Literatura

'Quem me leva para passear', novo livro de Elisa Lucinda, aprofunda personagem Edite

Se no "Livro do Avesso" (2019), a autora apresentava Edite através de suas anotações, agora coloca o leitor dentro da mente da protagonista

A poetiza, escritora e atriz Elisa Lucinda lança o livro "Quem me leva para passear", nesta segunda (13) - Lucas Leffa / Divulgação

O fôlego literário da poeta, atriz, escritora e multiartista Elisa Lucinda segue se renovando a cada ano. Lançado hoje nacionalmente pela editora Malê, seu 19º livro - a autoficção "Quem me leva para passear" - desenvolve a personagem Edite, criada no "Livro do Avesso" (2019), que já está em sua quarta edição. Recém-chegada da Bienal de Portugal, a incansável Lucinda promove o lançamento em meio à estreia de dois filmes no Festival do Rio, duas séries na Amazon Prime e mais outros projetos sociais pela Casa Poema

Se no "Livro do Avesso" a autora apresentava Edite através de suas anotações, agora coloca o leitor dentro da mente da protagonista, que neste novo livro revela sua profissão: uma cozinheira que viaja o mundo com seus conflitos, reflexões e provocações.

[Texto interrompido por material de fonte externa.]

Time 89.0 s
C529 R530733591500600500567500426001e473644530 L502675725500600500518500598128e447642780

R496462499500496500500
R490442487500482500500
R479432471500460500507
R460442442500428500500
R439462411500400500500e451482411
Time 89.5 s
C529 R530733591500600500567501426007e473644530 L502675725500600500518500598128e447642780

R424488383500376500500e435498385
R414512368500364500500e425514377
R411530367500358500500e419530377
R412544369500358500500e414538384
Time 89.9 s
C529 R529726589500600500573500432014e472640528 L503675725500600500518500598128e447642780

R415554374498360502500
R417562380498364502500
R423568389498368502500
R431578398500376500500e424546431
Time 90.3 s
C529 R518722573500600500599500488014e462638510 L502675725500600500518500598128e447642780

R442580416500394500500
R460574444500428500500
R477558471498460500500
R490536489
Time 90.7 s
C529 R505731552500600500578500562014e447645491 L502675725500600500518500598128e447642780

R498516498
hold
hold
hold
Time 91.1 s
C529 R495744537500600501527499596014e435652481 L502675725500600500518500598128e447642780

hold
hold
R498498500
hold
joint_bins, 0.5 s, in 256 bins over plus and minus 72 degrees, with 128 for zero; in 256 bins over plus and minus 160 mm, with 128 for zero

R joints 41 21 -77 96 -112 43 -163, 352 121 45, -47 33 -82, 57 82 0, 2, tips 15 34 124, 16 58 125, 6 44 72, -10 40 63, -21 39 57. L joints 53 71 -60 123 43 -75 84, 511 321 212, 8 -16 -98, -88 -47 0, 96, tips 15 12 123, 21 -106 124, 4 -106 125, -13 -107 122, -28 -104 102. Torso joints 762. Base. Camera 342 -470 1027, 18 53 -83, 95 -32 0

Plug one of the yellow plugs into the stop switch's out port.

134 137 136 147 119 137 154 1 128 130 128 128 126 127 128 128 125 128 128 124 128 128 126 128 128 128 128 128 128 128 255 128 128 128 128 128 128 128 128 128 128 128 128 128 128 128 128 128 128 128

Mesmo se utilizando da técnica do fluxo de consiência, muito usada pela escritora Clarice Lispector, Elisa Lucinda faz uma diferenciação da sua personagem com as de Clarisse, que eram mais intimistas. Edite, ao contrário, é levada para diversos cenários: a rua, um jantar com Obama ou dentro da casa de outras pessoas.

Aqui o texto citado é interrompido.